Signals That Demand Investigation

  • Any metric swinging more than 50% period-over-period without a clear explanation
  • Totals or sums that land on suspiciously round numbers (possible filter or default-value artifact)
  • Rates pegged at exactly 0% or 100% (may indicate missing data rather than perfect outcomes)
  • Results that confirm the hypothesis too neatly (real data is almost always messy)
  • Identical values appearing across different time periods or segments (suggests a dimension is being ignored)

Ensuring Reproducibility

Analysis Write-Up Template

Every substantial analysis should ship with this documentation:

## Analysis: [Title]

### Business Question
[The precise question this work answers]

### Sources
- Table: [schema.table_name] (snapshot date: [date])
- Table: [schema.other_table] (snapshot date: [date])
- External file: [filename] (origin: [description])
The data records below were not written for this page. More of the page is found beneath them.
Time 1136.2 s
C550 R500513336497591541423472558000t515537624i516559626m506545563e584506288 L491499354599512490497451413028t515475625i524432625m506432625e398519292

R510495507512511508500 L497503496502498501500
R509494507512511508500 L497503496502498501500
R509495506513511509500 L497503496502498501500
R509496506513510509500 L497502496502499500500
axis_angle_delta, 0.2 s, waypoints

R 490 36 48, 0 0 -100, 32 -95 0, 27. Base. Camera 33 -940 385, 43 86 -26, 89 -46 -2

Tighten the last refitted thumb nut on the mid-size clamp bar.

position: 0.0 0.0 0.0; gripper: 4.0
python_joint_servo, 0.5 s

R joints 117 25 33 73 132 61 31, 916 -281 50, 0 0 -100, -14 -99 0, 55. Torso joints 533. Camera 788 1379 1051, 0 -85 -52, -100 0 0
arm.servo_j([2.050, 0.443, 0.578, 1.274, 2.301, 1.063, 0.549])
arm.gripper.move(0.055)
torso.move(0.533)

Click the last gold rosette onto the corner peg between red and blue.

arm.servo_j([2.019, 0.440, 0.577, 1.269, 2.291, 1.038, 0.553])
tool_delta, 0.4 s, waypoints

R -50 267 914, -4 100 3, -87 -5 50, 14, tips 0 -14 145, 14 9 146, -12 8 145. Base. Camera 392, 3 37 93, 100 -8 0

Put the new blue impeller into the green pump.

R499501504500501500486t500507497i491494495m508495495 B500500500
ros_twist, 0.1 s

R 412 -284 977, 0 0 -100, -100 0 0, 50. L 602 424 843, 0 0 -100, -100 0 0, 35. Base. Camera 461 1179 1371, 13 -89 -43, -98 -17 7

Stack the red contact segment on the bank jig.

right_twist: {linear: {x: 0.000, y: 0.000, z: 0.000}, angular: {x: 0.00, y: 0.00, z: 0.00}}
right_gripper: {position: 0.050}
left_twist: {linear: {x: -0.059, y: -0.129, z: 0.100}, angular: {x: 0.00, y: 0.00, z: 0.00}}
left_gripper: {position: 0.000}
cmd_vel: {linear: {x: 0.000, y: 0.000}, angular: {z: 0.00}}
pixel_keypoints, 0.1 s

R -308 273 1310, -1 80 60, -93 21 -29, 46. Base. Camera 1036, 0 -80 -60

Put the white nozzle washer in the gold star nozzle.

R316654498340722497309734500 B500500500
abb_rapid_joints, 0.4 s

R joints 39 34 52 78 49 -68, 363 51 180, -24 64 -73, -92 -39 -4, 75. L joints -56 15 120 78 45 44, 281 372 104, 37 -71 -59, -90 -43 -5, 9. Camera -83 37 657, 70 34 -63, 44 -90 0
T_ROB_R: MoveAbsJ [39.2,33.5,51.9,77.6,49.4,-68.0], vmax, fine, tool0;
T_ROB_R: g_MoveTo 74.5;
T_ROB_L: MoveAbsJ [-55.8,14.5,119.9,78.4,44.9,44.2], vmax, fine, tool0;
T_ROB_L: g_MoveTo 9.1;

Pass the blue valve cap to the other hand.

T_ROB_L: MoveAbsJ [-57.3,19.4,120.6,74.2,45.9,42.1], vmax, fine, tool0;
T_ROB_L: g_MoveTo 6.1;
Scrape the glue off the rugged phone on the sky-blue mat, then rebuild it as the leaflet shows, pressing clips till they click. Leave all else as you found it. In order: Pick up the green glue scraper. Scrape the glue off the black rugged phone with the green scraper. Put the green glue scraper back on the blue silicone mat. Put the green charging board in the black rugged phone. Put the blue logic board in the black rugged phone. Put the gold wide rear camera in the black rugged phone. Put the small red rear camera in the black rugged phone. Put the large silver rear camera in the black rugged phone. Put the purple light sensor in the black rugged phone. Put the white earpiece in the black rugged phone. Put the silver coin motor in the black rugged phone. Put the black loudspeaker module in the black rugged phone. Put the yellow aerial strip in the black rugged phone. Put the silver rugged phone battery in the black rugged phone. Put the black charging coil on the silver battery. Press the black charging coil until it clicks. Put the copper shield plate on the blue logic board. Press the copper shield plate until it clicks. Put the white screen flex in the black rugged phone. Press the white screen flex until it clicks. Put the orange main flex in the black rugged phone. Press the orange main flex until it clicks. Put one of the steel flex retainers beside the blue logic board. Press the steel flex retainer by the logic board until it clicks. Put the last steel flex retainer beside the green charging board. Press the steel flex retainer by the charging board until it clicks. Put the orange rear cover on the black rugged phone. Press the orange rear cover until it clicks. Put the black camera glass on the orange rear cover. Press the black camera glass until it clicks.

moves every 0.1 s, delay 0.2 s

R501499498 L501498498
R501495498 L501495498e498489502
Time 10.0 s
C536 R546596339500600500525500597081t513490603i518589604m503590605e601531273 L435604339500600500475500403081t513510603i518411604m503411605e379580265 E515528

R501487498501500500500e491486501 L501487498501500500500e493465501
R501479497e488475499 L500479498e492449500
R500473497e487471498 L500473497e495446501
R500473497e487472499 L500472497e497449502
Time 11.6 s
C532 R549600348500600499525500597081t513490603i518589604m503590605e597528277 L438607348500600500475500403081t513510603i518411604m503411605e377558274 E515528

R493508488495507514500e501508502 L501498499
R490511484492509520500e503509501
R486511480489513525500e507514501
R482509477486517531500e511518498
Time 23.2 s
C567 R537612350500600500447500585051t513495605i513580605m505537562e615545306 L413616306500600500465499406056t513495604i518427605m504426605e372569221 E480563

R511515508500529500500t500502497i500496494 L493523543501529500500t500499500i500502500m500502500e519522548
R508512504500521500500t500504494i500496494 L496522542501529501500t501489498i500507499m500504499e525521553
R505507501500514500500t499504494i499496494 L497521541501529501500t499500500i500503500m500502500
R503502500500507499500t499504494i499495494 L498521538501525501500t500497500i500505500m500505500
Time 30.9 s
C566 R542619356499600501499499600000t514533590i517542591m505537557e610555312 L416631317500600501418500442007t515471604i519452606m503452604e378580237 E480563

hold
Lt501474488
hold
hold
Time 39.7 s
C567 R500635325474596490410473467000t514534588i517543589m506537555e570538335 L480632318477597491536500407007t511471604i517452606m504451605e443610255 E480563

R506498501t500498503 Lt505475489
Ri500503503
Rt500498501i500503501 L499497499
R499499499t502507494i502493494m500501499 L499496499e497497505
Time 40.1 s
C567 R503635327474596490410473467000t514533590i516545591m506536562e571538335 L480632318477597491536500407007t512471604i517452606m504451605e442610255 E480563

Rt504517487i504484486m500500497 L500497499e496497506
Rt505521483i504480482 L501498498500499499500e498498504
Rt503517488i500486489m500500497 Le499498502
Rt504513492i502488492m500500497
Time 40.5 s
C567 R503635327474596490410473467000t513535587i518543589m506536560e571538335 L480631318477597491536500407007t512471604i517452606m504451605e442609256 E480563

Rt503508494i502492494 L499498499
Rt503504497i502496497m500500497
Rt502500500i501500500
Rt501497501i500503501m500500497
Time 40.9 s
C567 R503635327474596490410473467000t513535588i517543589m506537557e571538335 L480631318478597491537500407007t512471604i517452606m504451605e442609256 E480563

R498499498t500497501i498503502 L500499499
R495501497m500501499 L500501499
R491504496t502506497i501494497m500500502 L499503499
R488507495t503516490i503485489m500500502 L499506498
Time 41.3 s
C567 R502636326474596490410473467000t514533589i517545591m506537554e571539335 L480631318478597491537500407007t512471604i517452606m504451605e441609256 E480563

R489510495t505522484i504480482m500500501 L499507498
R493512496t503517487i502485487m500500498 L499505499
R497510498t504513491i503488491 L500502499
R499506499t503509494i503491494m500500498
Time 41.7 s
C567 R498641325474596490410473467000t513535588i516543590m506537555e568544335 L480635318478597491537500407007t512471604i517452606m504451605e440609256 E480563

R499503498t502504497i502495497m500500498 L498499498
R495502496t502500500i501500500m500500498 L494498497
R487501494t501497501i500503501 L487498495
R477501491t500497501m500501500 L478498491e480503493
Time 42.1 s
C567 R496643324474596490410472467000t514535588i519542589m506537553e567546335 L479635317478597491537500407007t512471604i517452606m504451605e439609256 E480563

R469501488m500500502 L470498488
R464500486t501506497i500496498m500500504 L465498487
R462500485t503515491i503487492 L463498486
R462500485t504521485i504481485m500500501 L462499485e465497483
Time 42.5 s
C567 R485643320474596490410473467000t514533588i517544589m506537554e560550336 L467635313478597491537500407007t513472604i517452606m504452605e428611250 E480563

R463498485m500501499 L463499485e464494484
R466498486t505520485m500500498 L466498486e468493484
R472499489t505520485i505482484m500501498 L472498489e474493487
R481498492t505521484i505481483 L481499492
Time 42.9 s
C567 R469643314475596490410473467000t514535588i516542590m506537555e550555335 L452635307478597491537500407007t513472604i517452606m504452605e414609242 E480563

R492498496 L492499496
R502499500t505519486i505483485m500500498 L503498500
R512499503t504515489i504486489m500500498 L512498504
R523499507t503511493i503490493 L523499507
### Metric and Segment Definitions
- [Metric A]: [Precise calculation formula]
- [Segment X]: [Exact inclusion/exclusion criteria]
- [Time window]: [Start] through [end], [timezone]

### Analytical Approach
1. [First step and its purpose]
2. [Second step]
3. [Third step]

### Assumptions and Known Limitations
- [Assumption and why it holds]
- [Limitation and its potential effect on conclusions]

### Results
1. [Finding with supporting evidence]
2. [Finding with supporting evidence]

### Queries
[All SQL and code used, annotated with comments]

### Warnings for the Reader
- [Anything the audience should weigh before acting on these results]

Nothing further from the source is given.